Here are some sample plots of high and low correlation. Uncorrelated data are generated completely independently of each other.

    X = rnorm(40)
    Y = rnorm(40)
    plot(X, Y, pch = 23, bg = "red", cex = 2)

_images/distances_fig_00.png
    cor(X, Y)

    ## [1] 0.2389

    cosine_sim(X - mean(X), Y - mean(Y))

    ## [1] 0.2389

The following is high positive correlation.

    X = rnorm(40)
    Y = rnorm(40) + 3 * X
    plot(X, Y, pch = 23, bg = "red", cex = 2)

_images/distances_fig_01.png
    cor(X, Y)

    ## [1] 0.9487

    cosine_sim(X - mean(X), Y - mean(Y))

    ## [1] 0.9487

To get negative correlation we just need to change 3 to -3.

    X = rnorm(40)
    Y = rnorm(40) - 3 * X
    plot(X, Y, pch = 23, bg = "red", cex = 2)

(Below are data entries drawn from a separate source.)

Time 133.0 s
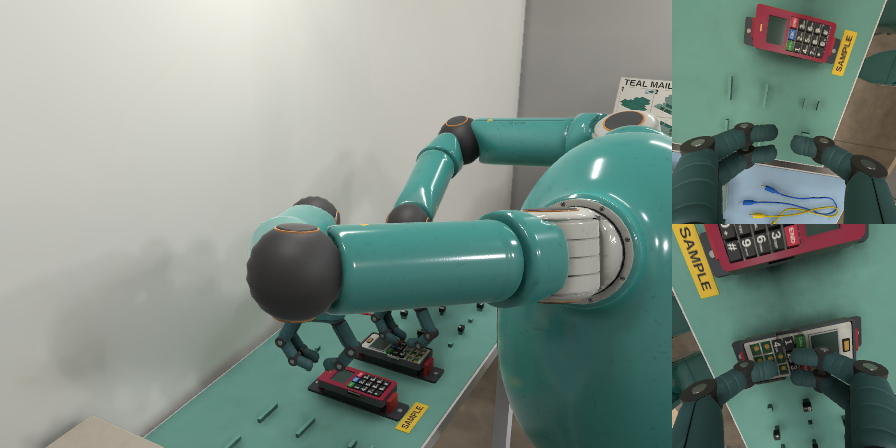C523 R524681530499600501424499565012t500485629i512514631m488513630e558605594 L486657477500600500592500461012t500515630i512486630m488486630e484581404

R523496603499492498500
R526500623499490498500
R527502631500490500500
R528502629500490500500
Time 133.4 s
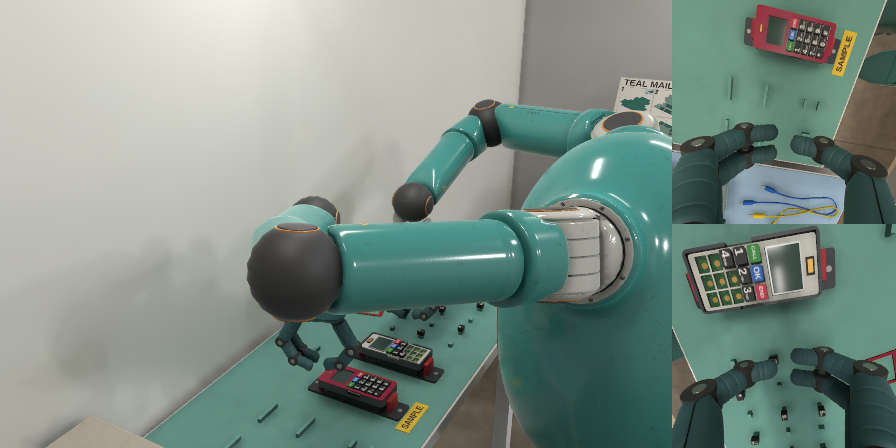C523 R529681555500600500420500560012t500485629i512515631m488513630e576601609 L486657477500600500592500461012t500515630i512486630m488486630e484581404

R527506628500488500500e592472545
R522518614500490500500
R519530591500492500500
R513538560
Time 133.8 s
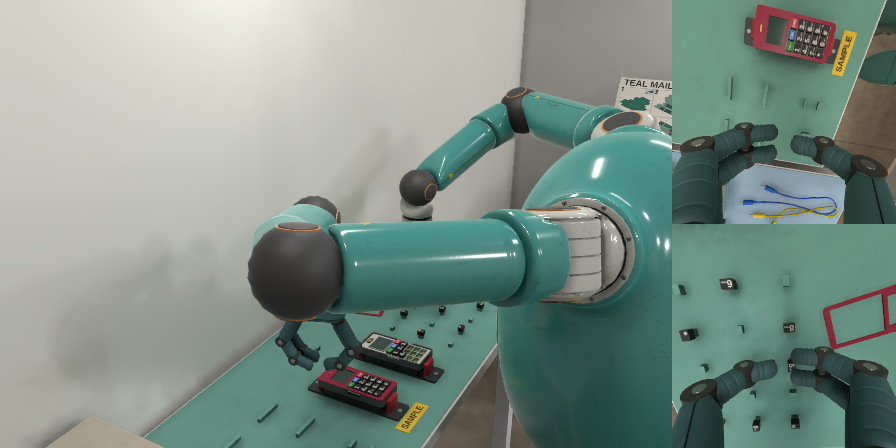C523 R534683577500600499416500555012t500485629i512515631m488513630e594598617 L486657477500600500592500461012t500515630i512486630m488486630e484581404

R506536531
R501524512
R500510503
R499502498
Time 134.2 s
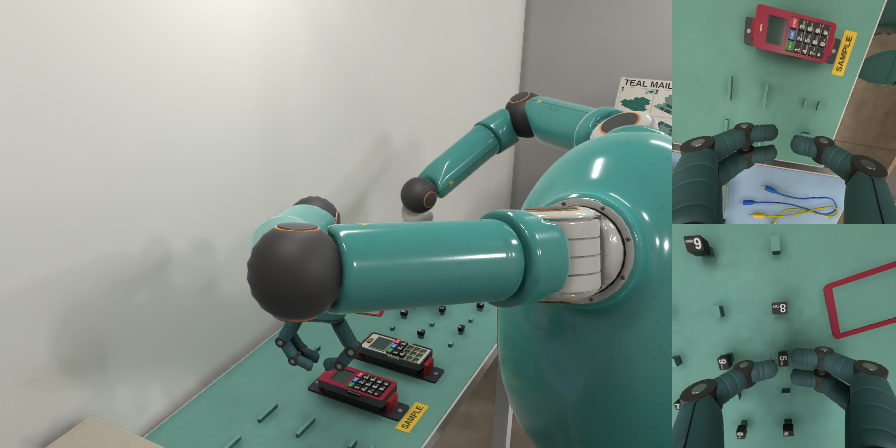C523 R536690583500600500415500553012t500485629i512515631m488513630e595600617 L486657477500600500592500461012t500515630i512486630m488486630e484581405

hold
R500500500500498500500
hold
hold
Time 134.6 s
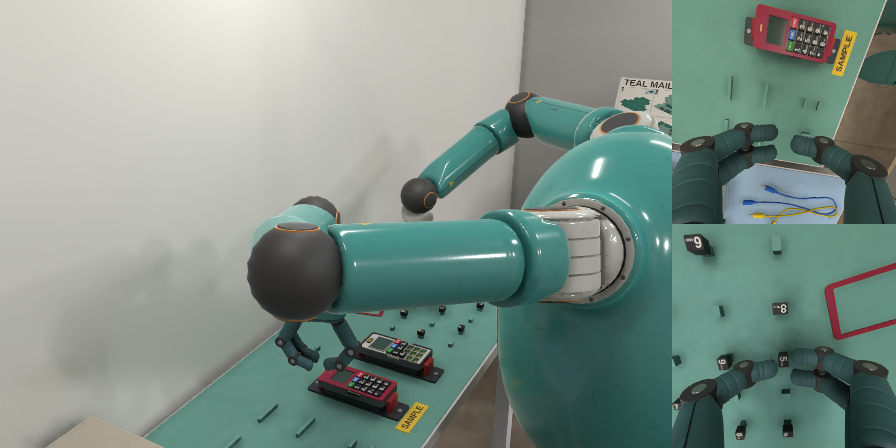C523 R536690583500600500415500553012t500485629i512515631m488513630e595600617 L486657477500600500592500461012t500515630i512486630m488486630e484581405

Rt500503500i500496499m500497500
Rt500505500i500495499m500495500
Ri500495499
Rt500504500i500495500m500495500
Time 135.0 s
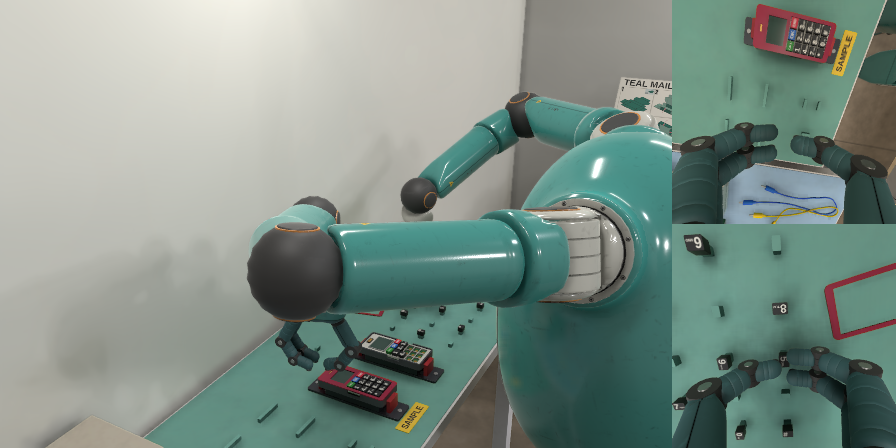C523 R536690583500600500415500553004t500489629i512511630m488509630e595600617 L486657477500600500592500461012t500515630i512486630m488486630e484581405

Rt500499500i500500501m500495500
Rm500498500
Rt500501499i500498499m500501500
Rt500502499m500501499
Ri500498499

_images/distances_fig_02.png
    cor(X, Y)

    ## [1] -0.9647

    cosine_sim(X - mean(X), Y - mean(Y))

    ## [1] -0.9647

Here is a sample with a moderate correlation

    X = rnorm(40)
    Y = rnorm(40) + X
    plot(X, Y, pch = 23, bg = "red", cex = 2)

_images/distances_fig_03.png
    cor(X, Y)

    ## [1] 0.778

    cosine_sim(X - mean(X), Y - mean(Y))

    ## [1] 0.778